Handling errors across module and crate boundaries

Our approach led us to adopt a pattern where we'd call functions across boundaries (for example, from the engine module to our simulation crate), necessitating transformation between error types. For ergonomic reasons, we'd then create a From implementation for the whole Error enumeration:

// mod engine

#[derive(ThisError)]
enum Error {
    #[error("Simulation error: {0}")]
    Simulation(#[from] crate::simulation::Error),
    ...
}

This would then often turn into error messages that looked like the following:

Error: Engine Error: Simulation Error: Experiment Error: Datastore Error: No such file or directory (os error 2)
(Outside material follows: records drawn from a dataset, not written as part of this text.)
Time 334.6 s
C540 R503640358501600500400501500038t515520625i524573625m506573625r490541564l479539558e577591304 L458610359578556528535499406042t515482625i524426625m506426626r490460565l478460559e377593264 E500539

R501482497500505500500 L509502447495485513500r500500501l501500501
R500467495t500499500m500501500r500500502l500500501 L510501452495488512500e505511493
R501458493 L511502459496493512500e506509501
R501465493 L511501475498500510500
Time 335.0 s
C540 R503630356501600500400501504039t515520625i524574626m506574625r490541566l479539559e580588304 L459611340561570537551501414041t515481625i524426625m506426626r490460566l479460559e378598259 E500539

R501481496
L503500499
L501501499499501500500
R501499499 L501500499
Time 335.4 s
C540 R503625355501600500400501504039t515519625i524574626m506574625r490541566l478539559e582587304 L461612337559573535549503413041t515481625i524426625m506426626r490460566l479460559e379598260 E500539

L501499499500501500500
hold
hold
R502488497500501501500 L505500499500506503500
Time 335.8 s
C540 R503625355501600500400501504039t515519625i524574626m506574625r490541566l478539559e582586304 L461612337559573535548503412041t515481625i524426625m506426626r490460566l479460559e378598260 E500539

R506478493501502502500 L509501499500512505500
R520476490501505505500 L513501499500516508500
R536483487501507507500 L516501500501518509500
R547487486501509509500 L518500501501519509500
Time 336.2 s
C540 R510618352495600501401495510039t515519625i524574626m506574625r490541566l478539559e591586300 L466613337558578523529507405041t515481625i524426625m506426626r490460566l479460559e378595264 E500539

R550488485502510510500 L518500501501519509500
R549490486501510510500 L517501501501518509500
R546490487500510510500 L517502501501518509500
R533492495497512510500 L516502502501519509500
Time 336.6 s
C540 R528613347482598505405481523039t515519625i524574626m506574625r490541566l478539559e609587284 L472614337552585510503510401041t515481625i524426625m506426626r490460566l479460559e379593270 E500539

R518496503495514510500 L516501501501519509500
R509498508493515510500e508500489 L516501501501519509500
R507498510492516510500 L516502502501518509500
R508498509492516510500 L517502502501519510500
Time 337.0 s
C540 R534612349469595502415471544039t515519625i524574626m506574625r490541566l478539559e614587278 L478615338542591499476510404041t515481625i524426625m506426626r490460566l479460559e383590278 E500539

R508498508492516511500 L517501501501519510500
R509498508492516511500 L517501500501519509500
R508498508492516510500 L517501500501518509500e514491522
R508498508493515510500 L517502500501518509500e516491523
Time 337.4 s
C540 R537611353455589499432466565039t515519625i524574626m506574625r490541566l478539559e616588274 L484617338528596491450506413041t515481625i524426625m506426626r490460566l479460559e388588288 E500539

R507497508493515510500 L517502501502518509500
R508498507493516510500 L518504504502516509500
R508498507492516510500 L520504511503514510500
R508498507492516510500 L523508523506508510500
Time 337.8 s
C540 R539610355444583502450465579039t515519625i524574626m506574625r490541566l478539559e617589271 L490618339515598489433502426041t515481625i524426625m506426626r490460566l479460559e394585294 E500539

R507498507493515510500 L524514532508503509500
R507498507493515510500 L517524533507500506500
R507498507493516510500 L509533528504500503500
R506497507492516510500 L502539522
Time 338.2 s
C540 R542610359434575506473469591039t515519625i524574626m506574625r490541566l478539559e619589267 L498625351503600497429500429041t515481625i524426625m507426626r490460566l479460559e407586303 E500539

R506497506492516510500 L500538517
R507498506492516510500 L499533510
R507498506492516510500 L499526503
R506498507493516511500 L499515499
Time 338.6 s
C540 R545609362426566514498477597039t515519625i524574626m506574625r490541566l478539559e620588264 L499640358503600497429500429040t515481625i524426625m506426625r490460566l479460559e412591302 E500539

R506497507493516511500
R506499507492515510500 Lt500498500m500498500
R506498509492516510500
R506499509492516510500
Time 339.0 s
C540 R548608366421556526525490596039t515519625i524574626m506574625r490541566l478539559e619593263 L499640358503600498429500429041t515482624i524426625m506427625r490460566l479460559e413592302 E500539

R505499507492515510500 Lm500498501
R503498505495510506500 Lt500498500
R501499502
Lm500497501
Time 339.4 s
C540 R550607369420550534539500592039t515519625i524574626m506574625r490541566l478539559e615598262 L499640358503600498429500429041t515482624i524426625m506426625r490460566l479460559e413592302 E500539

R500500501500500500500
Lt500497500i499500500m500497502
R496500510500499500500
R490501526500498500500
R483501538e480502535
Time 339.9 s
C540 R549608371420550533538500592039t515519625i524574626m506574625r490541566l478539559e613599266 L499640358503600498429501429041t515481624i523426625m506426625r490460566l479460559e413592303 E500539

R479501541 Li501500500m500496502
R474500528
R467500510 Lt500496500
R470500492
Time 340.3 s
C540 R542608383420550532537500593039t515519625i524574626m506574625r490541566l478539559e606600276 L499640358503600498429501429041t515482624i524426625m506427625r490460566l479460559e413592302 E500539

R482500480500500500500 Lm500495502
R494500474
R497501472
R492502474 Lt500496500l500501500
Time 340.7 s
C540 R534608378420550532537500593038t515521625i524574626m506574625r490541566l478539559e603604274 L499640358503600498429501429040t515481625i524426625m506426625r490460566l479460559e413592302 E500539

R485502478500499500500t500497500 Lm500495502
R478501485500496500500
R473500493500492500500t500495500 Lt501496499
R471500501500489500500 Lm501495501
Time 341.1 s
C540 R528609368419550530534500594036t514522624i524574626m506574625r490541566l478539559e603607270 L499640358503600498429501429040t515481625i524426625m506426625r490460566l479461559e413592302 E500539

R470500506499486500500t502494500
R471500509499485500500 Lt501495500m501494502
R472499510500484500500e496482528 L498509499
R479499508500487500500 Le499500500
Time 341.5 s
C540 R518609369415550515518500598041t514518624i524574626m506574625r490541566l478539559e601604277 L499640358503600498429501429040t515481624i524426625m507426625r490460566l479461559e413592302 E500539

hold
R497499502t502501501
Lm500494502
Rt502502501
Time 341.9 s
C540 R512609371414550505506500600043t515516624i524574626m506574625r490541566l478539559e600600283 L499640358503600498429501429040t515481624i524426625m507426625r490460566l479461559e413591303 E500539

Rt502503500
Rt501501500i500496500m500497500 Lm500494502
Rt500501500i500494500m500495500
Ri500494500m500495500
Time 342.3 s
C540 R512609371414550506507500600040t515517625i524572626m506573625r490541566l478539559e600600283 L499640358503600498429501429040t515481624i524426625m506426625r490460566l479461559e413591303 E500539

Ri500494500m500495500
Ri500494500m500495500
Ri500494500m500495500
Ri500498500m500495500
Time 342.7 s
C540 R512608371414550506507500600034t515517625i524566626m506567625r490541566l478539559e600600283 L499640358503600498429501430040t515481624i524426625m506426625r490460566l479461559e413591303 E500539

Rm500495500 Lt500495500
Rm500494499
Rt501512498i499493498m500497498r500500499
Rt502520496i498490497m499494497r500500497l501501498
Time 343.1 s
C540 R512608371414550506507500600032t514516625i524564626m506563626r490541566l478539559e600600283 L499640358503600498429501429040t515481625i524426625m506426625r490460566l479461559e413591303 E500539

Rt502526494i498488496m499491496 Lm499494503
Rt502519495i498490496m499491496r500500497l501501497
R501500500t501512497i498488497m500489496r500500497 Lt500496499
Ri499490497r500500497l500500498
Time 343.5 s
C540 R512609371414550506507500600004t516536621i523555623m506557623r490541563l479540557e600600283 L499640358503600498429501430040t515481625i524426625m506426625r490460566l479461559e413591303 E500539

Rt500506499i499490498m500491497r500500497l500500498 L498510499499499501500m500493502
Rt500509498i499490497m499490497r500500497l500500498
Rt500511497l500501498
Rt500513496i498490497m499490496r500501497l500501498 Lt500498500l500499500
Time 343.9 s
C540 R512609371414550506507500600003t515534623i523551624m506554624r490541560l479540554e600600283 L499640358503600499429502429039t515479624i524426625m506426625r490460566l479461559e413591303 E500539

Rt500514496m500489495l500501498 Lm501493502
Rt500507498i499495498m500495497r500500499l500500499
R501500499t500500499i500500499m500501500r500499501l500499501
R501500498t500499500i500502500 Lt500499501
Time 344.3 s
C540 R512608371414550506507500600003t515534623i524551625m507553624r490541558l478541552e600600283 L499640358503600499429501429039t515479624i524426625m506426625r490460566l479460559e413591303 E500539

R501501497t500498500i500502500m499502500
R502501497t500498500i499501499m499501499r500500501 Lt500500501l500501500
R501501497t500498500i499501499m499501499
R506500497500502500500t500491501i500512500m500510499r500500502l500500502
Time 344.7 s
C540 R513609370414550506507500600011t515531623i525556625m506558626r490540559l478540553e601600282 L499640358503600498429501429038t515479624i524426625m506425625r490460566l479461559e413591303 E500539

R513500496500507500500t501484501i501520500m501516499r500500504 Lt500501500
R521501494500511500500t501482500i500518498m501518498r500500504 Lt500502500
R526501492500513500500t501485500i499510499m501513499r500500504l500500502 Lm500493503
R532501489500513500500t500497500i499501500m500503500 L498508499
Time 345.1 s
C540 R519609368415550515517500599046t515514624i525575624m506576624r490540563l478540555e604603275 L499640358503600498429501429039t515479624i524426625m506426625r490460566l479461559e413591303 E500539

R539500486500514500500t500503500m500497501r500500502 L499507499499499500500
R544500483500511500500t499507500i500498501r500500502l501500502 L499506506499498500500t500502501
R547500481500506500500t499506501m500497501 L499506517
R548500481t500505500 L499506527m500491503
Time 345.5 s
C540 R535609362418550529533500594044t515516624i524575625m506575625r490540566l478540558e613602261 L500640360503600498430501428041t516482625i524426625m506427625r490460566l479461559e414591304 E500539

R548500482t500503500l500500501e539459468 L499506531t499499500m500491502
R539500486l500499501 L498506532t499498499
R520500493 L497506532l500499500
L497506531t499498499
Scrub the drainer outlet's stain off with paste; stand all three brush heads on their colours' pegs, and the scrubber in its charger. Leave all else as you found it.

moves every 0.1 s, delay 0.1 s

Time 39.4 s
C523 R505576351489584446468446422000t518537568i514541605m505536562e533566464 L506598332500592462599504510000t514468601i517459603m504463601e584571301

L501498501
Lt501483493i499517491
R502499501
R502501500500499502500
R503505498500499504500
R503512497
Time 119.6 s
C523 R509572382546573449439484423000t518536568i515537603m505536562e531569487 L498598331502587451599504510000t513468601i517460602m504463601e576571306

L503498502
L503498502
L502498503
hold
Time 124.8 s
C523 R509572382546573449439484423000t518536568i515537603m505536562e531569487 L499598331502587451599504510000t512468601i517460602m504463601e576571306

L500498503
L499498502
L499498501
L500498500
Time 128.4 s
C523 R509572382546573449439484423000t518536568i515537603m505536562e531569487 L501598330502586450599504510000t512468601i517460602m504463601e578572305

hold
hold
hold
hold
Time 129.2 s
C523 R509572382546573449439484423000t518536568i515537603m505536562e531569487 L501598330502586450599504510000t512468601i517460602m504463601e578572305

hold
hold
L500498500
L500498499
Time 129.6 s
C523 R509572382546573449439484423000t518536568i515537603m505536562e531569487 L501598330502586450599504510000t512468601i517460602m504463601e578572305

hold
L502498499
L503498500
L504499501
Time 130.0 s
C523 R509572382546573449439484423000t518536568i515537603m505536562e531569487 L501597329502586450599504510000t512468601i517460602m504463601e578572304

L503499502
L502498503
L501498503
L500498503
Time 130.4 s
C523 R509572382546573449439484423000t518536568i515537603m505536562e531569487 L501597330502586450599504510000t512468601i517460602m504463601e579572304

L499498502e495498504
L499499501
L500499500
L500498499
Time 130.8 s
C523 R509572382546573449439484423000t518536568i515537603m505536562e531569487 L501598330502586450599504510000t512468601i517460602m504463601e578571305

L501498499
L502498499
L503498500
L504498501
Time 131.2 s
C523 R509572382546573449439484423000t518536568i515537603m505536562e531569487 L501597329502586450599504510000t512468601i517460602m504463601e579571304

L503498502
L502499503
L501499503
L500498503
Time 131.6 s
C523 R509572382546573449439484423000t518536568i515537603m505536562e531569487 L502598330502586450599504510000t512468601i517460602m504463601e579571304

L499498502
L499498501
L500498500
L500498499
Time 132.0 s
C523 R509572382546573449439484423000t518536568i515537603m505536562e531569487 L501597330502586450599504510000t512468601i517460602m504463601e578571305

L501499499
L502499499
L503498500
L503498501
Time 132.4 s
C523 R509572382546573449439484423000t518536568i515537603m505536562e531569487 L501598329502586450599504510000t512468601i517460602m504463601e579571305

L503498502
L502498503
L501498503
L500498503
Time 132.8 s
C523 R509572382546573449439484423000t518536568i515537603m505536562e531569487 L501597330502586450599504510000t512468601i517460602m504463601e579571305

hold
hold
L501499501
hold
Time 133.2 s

These error messages would tell us very little about the context that led to the error and weren't very helpful in actually tracking down the causes of problems. And while we have logging infrastructure in place, which is helpful with identifying events that lead to errors, it relies on a few things:

  • the logging level is set to something detailed enough to point the person debugging to the correct location (not knowing how to reproduce the error can make it difficult to just rerun with RUST_LOG=trace);
  • there are actually enough log statements in the correct places to give enough information;
  • the log statements have been written in a way that's helpful, and provide the correct information (which is a challenge by itself, as you'll often find you needed information you hadn't thought about before).

Perhaps most importantly though, hEngine is a multi-threaded, multi-language project. The consequence of this is that there will often be a mix of logs from various threads appearing before an error, resulting in it not always being straightforward to tell which piece of logic may be causing a problem.

It's worth mentioning that thiserror is able to capture backtraces, which helps a fair bit. We started utilizing this by adding a backtrace field for some of our error variants, however, in doing so we ran into two issues.

Firstly, we needed to explicitly add the field to all error variants expected to have a backtrace:

// mod engine

#[derive(ThisError)]
enum Error {
    #[error("Simulation error: {0}")]
    Simulation(#[from] crate::simulation::Error, Backtrace),
    ...
}

Secondly, this required rerunning the program with RUST_BACKTRACE=1, or always running the program with it on.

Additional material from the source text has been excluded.